Each individual RR value is calculated based on the value for D614G from its own data type only. For example, IC₅₀ and IC₈₀ RR values are calculated separately if both are present.
If a dataset has no assayed values for D614G, no RR values are calculated.
If your results include more than one dataset with RR calculations for a given Ab-virus combination, the two RR values are combined into a geometric mean, indicated by an asterisk (*).
Greater than (>) and less than (<) symbols are ignored. When the IC/ID value is <x, or >x, the RR is calculated based on x.

When viewing RR values where a geometric mean has been calculated, you can still view individual values: (1) click the link to "Expand to individual vals", or (2) mouse over any value marked with * and the mouseover will show the study, dataset, and assay type of the individual IC/ID values or individual RR values.

Screenshots

Note: these screenshots were made for the HIV version of CATNAP, but most features are the same for CoV CATNAP.

Input page tips To SELECT ALL, check the box at the top of the column. To SORT a column, click the column heading. To SELECT BY STUDY, click tab.
Analysis page: Virus information The viruses analyzed are listed.
Analysis page: IC₅₀ and IC₈₀ data Antibodies analyzed are shown. In the example, both IC₅₀ and IC₈₀ data are shown for antibodies 4E10 and b12. Results are color-coded, as indicated by the scale at upper right. Asterisks (*) indicate data that are geometric means from multiple studies. Click "Expand" to see individual data points used to calculate geomeans. Click Download button to obtain the neutralization data shown, together with virus information.
Analysis page: Mouseovers Mouseovers show individual data points used to calculate geomeans. References are also shown.
Analysis page: alignment Aligned viral sequences are shown, with the reference sequence at the top. Numbers 10, 20, 30... are reference sequence coordinates. When a position has been selected for analysis (see screenshot below), it is highlighted in gray.

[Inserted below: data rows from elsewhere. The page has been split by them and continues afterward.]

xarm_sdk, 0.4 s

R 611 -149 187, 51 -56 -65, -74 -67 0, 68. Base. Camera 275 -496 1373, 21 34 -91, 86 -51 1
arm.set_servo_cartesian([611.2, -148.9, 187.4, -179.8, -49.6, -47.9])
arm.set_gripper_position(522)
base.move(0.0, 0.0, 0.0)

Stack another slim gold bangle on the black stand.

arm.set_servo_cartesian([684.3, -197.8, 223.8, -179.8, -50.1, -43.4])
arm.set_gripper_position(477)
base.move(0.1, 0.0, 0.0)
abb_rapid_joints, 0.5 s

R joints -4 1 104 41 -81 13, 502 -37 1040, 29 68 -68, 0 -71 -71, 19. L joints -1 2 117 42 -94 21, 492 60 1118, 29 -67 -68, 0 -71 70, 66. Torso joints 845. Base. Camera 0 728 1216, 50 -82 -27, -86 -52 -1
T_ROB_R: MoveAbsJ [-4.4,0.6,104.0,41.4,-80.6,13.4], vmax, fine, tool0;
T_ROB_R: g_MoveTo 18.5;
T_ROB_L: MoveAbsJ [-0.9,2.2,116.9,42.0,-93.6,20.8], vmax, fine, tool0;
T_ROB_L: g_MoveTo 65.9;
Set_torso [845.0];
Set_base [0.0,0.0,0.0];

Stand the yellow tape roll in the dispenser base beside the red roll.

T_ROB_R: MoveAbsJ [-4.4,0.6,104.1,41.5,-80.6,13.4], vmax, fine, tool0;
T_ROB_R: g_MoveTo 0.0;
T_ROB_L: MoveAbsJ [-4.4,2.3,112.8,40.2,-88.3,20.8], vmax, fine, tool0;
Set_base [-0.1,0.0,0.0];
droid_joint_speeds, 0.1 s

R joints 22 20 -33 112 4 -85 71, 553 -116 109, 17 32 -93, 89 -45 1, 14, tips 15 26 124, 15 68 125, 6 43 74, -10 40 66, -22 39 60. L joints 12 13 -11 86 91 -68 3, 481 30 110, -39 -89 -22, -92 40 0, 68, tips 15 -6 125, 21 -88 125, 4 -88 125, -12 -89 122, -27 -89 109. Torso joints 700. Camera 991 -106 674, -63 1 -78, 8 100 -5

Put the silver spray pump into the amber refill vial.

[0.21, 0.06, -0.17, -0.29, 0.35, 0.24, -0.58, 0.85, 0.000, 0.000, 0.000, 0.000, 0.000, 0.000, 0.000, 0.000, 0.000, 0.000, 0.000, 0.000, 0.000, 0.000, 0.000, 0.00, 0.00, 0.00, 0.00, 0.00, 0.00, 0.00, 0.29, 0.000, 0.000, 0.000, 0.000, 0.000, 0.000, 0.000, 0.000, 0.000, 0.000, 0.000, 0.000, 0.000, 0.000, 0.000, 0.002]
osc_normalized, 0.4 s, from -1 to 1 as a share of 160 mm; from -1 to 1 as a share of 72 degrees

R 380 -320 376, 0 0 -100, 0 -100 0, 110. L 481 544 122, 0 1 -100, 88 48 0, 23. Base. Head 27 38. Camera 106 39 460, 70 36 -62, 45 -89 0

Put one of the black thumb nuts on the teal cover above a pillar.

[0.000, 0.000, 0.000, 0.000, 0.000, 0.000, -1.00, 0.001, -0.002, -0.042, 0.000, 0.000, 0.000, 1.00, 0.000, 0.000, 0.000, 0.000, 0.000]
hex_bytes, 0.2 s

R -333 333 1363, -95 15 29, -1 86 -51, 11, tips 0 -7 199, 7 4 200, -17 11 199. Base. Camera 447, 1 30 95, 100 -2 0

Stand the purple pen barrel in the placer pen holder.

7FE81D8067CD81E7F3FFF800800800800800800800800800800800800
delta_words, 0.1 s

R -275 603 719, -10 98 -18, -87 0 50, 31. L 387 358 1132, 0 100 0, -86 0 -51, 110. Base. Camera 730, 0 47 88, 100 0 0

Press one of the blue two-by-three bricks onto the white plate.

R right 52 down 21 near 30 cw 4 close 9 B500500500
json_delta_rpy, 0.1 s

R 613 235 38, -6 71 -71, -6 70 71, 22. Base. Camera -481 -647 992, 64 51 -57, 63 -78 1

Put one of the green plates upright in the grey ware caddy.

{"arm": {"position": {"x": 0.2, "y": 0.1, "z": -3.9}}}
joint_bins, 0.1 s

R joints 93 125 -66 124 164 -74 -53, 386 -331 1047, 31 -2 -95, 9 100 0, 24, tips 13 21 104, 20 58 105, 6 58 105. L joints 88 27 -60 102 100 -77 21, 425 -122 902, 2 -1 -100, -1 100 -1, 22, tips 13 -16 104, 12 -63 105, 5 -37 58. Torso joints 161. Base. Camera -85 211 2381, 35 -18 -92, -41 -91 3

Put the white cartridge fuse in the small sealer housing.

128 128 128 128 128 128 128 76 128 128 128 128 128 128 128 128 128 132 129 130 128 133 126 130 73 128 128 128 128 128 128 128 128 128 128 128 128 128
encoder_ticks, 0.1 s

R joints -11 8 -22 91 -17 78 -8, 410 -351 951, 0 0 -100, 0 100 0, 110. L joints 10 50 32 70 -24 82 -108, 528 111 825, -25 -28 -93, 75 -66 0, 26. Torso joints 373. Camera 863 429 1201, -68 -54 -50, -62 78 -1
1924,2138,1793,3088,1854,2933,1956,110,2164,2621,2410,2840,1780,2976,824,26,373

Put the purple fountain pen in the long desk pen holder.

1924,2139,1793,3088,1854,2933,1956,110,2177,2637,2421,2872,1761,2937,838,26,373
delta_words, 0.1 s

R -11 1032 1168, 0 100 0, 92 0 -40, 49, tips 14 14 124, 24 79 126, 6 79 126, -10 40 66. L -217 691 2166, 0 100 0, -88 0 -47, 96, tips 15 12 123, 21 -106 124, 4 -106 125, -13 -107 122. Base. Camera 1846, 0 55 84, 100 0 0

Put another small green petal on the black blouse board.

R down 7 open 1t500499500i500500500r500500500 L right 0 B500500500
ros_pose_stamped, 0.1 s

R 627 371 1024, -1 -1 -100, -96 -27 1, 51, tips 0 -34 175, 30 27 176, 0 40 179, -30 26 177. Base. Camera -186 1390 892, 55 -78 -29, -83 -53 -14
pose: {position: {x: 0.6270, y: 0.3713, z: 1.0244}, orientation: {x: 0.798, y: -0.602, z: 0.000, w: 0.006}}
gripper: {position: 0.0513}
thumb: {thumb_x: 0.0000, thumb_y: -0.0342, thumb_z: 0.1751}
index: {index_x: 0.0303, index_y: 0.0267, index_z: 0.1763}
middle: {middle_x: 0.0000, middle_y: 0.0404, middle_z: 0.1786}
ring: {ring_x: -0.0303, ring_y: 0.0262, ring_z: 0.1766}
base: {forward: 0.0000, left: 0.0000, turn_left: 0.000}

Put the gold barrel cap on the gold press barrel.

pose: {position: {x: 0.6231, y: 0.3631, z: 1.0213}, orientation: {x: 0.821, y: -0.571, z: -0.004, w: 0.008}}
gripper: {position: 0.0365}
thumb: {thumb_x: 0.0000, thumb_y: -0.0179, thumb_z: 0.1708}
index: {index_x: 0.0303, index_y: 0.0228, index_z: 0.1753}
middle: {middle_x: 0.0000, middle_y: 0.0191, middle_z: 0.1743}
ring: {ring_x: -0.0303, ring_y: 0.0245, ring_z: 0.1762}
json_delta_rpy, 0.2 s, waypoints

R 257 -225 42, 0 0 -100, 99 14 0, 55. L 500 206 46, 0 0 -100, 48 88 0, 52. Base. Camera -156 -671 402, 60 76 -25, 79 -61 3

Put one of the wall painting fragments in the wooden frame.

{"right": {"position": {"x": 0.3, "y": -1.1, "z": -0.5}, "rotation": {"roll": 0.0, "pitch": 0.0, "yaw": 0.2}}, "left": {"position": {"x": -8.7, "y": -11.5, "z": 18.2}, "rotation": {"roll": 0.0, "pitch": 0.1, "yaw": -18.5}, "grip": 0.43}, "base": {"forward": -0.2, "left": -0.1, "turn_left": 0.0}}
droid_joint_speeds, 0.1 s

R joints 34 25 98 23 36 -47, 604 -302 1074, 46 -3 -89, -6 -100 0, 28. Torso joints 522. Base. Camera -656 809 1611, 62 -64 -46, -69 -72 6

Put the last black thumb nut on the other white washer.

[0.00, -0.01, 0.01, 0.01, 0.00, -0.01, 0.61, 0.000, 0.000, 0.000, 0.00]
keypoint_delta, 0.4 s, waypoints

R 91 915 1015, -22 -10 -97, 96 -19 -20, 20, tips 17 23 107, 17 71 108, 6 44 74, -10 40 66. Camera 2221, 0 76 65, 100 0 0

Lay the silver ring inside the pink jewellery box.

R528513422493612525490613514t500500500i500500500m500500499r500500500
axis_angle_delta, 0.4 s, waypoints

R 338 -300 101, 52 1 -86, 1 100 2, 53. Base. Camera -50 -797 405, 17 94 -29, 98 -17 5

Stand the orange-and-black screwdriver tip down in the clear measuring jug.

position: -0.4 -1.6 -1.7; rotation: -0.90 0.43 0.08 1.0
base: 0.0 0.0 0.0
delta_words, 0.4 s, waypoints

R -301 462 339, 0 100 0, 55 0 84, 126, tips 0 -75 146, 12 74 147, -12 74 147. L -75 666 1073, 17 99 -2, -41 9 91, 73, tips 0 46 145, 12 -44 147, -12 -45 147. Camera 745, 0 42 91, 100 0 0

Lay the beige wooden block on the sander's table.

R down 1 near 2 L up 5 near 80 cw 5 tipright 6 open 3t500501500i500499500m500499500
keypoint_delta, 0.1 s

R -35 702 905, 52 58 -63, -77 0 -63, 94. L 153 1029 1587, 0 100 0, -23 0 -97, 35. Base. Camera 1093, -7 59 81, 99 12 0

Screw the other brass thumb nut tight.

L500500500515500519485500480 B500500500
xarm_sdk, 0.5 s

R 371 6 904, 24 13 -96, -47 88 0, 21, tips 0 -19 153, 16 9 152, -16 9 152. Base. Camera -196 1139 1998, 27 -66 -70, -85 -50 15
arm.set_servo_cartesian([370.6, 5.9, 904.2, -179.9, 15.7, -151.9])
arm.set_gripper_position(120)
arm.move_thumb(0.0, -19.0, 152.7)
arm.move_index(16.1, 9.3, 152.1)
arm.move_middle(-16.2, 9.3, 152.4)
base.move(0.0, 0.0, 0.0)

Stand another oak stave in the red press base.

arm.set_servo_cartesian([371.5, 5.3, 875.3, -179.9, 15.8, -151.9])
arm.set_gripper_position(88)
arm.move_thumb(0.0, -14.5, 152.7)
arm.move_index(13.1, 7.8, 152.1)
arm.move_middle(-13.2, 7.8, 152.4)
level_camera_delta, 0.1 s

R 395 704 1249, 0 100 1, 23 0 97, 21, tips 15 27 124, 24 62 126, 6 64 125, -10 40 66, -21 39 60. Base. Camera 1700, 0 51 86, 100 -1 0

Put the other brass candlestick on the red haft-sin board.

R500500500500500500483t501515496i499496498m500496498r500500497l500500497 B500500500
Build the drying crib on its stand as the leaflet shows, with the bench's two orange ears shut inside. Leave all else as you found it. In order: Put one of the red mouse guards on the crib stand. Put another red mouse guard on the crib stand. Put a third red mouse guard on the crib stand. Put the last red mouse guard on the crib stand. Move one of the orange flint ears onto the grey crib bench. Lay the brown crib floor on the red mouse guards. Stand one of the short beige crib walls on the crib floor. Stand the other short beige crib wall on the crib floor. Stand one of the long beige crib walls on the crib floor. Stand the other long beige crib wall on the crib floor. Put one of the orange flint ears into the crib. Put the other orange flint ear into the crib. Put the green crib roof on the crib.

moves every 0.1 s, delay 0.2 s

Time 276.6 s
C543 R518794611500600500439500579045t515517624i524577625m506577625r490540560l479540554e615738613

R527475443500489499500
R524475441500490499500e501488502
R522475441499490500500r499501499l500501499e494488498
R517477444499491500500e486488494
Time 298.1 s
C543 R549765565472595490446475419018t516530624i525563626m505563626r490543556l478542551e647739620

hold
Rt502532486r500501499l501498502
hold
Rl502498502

Download links provide amino acid or nucleic acid alignments in Fasta or other sequence formats.
Analysis page: Ab contact positions Antibody contact positions for the antibodies analyzed are shown, if available. Click any position and it will appear in the box for "NC_045512 position".
Analysis page: widen panels You can slide the width of panels to reveal or hide information.
Analyze position Analyze any position in the alignment (for any one antibody) to see additional information: AA Count: amino acids that occur at this position. Count is broken out into the number of viruses detected by the antibody, versus undetected. NxST Count: number of viruses with a predicted glycosylation motif at this residue.